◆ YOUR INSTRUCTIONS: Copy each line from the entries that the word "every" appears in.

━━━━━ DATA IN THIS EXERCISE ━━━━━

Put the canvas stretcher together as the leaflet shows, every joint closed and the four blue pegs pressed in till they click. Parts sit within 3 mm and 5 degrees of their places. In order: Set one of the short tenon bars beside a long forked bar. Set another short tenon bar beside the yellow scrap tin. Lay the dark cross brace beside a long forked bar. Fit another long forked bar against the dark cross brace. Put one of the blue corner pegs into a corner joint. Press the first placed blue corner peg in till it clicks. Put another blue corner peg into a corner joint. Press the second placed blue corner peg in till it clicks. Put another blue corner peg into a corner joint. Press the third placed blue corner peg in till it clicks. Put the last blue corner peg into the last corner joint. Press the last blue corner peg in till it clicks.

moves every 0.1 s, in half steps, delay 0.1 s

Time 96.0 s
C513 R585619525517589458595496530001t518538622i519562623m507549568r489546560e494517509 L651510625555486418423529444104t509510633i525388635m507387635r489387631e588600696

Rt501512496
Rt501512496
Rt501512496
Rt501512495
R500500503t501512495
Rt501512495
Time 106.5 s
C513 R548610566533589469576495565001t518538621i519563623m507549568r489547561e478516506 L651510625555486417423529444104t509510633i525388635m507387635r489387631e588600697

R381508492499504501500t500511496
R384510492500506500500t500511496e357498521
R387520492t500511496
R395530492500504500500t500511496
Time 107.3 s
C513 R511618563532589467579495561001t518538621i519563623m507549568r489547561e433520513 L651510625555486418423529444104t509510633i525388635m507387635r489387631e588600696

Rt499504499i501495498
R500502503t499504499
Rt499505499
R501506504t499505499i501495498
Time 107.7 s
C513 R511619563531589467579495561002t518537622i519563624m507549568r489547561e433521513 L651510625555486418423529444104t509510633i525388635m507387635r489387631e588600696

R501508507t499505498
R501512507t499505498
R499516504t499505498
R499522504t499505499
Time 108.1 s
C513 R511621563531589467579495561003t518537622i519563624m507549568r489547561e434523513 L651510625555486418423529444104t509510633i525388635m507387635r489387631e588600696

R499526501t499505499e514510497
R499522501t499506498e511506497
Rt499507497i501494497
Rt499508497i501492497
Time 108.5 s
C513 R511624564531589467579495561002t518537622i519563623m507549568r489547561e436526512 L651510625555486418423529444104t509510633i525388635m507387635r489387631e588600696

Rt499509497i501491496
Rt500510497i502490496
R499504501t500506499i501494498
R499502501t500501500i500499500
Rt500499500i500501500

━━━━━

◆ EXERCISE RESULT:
Put the canvas stretcher together as the leaflet shows, every joint closed and the four blue pegs pressed in till they click. Parts sit within 3 mm and 5 degrees of their places. In order: Set one of the short tenon bars beside a long forked bar. Set another short tenon bar beside the yellow scrap tin. Lay the dark cross brace beside a long forked bar. Fit another long forked bar against the dark cross brace. Put one of the blue corner pegs into a corner joint. Press the first placed blue corner peg in till it clicks. Put another blue corner peg into a corner joint. Press the second placed blue corner peg in till it clicks. Put another blue corner peg into a corner joint. Press the third placed blue corner peg in till it clicks. Put the last blue corner peg into the last corner joint. Press the last blue corner peg in till it clicks.
moves every 0.1 s, in half steps, delay 0.1 s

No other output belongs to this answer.